Randomisation will be stratified by presence of diabetes mellitus. Subjects
will undergo cardiac magnetic resonance imaging (MRI) and echocardiogram within
24 hours (baseline) of study drug administration to assess global LVEF. Phone
follow-up to assess for clinical and adverse events will occur at day 30.
Repeat cardiac MRI, echocardiogram and clinical and adverse event assessments
will occur at a Week 8 visit and repeat echocardiogram and clinical and adverse
event assessments will occur at Month 6 and Month 12 visits.

WHAT IS INVOLVED IN THE STUDY AND WHAT WILL I BE ASKED TO DO?
If you take part in this study, you will be asked to read and sign a consent
form. After you sign the consent form, the study procedures below will take
place:

* A member of the study team will ask you questions about your medical
history. Your medical record will be examined and your cardiologist may be
asked questions to collect data regarding your procedure and hospital stay.

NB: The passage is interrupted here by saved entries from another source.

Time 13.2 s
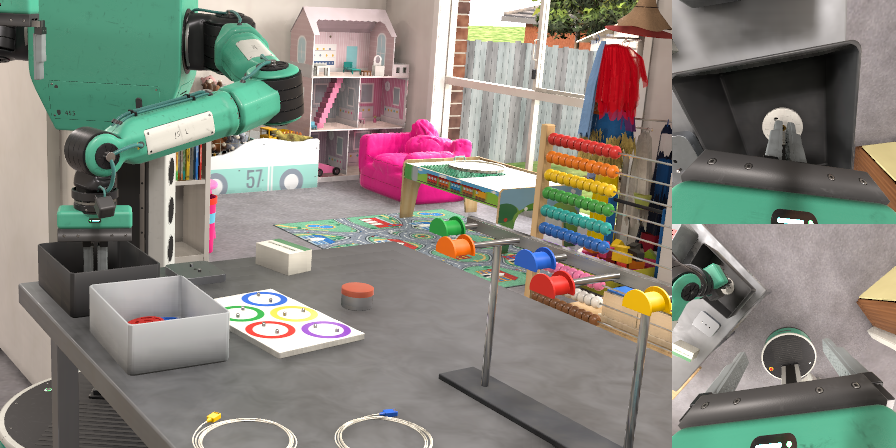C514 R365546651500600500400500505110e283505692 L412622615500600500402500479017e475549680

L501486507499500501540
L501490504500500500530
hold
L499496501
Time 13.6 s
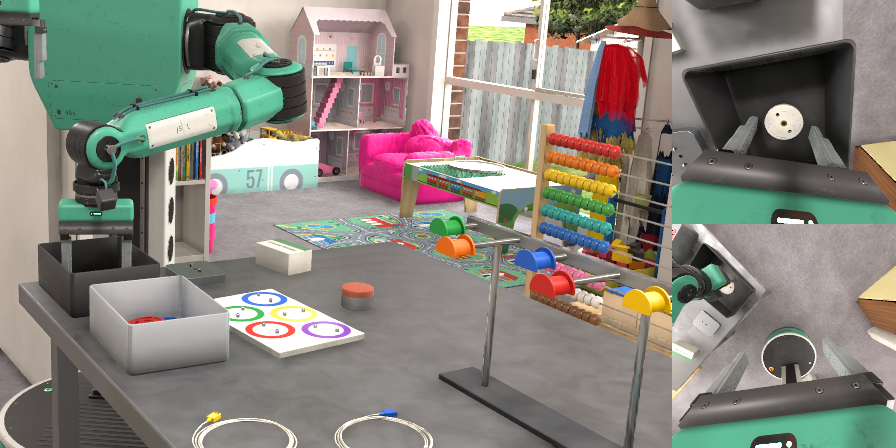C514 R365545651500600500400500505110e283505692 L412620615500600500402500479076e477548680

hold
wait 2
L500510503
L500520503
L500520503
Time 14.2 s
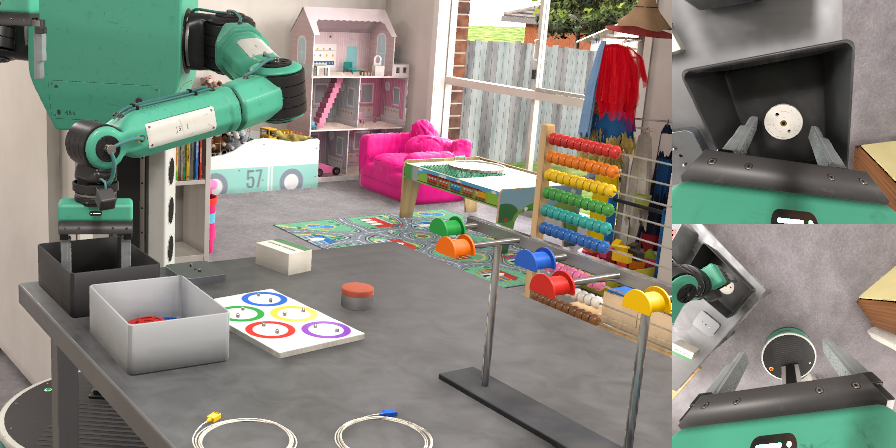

* A brief physical examination of your heart, lungs, pulse and blood pressure
will be done.

* Women able to have children will have a urine or blood pregnancy test to see
if they are pregnant. Pregnant females are not allowed in the study.

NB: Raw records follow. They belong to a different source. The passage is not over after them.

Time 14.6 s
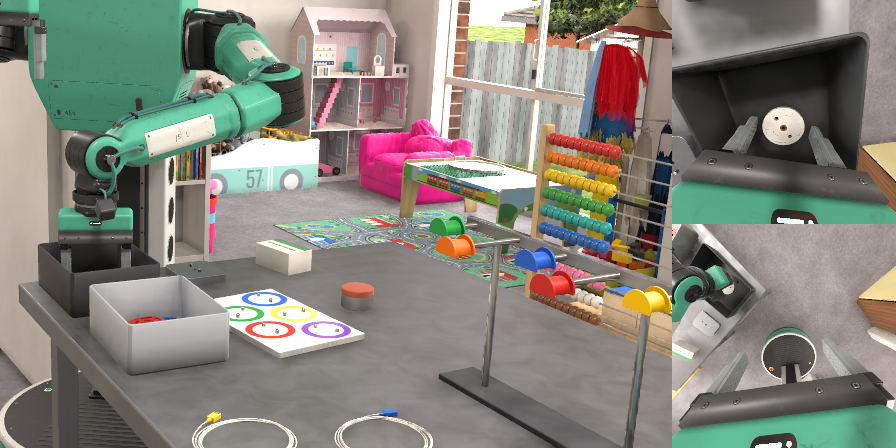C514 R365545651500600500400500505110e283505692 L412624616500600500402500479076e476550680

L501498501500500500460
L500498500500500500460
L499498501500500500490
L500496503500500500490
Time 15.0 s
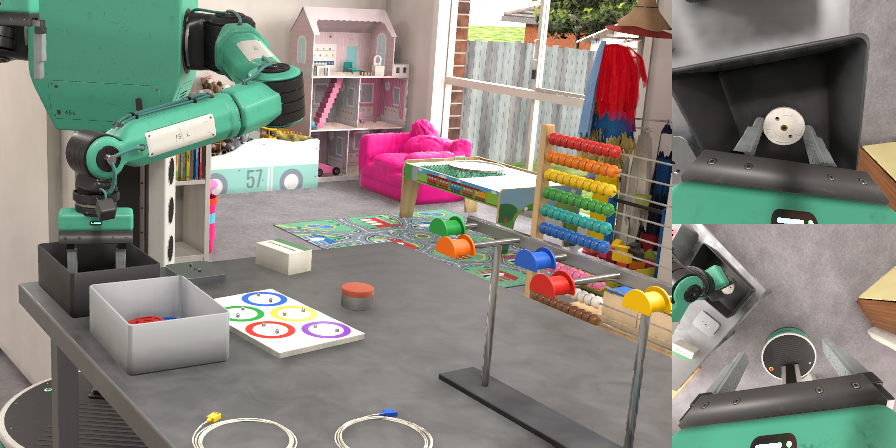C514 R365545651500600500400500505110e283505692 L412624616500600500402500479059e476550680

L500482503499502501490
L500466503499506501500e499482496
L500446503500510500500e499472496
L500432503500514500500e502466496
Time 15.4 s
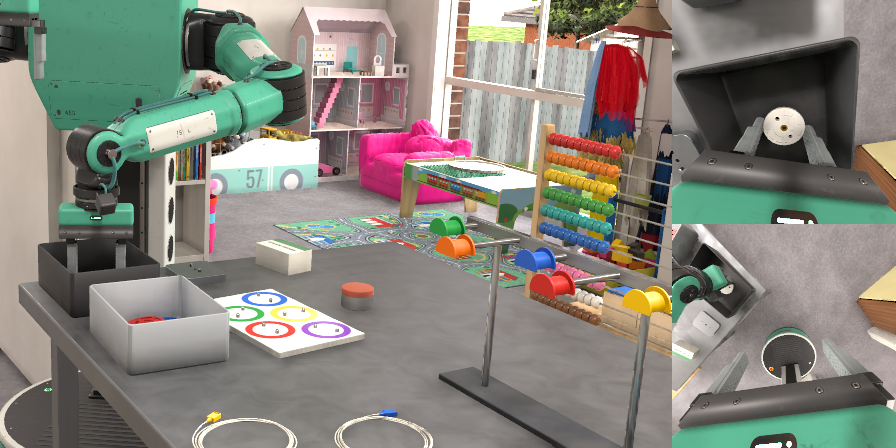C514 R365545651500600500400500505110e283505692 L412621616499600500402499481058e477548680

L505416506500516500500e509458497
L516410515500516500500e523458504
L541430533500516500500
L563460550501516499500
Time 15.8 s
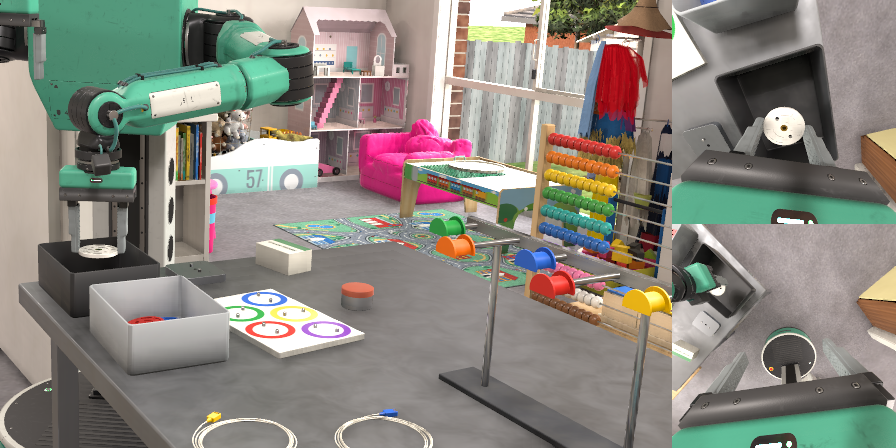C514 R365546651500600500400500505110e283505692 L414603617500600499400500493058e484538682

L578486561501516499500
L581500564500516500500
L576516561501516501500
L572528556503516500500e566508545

* During your angioplasty procedure, if your consultant cardiologist has opened
the blocked artery that has caused your heart attack, he/she will check your
heart muscle function by injecting contrast into your heart chamber. This is a
standard procedure. If he/she determines that your heart muscle function is
weak and you meet all the other criteria for the study, you will be assigned to
receive either mecasermin (the study drug) at one of two doses or a placebo
infusion in the blocked artery over 30 seconds. You will have an equal chance
of receiving one of the three treatments. Neither your consultant nor study
team members will know which treatment you received however your consultant can
get this information if needed. If your heart muscle is not weak enough to
meet the criteria for the study, your participation is finished and no further
study tests will be done.

* A half hour and one hour after the procedure your blood will be drawn to
check your blood sugar. Other regular blood work may be drawn at the same time
to monitor your treatment for your heart attack. Your blood pressure and pulse
will be checked frequently for the first hour after your procedure.

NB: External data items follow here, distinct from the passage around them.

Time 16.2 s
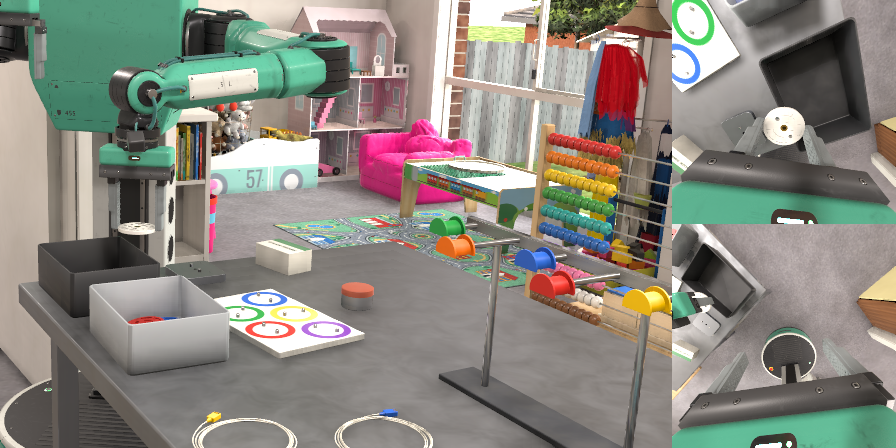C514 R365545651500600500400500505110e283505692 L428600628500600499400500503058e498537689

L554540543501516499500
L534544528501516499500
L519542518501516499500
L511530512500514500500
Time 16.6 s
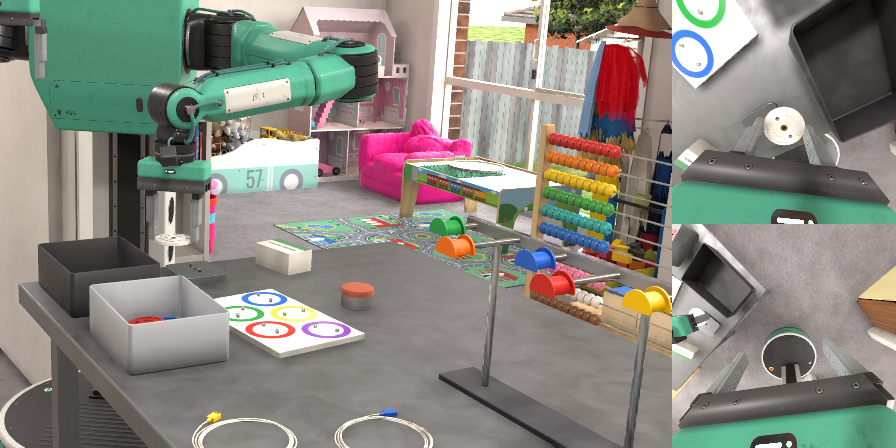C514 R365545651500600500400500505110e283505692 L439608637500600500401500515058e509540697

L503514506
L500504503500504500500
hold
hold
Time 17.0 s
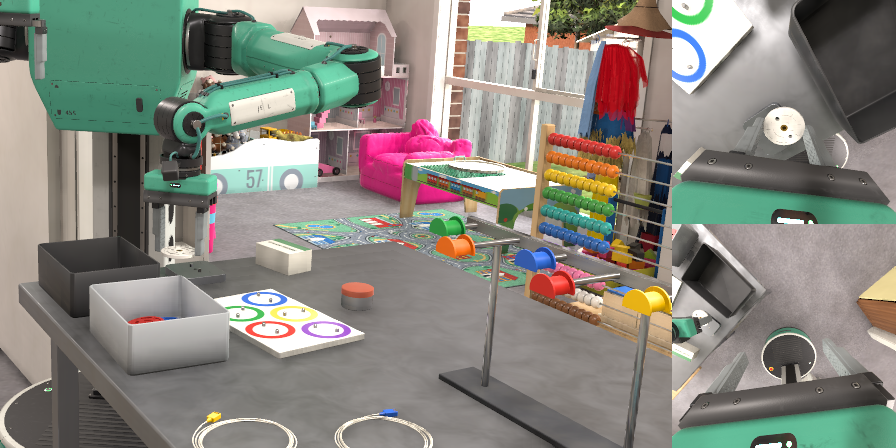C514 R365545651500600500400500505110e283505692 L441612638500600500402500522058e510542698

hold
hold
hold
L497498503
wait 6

* Within 24 hours of your procedure you will undergo a cardiac MRI and
echocardiogram (a heart ultrasound) to look at your heart function. The study
team will continue to review your medical records and ask you how you are
feeling during your hospital stay.

* Approximately 30 days after your procedure, a study team member will call you
at home to ask you about your health since your hospital stay.

* Eight weeks after your procedure you will have another cardiac MRI and
echocardiogram and a study member will ask you about your health.

* Six months and one year after your procedure you will have another
echocardiogram and a study member will ask you about your health.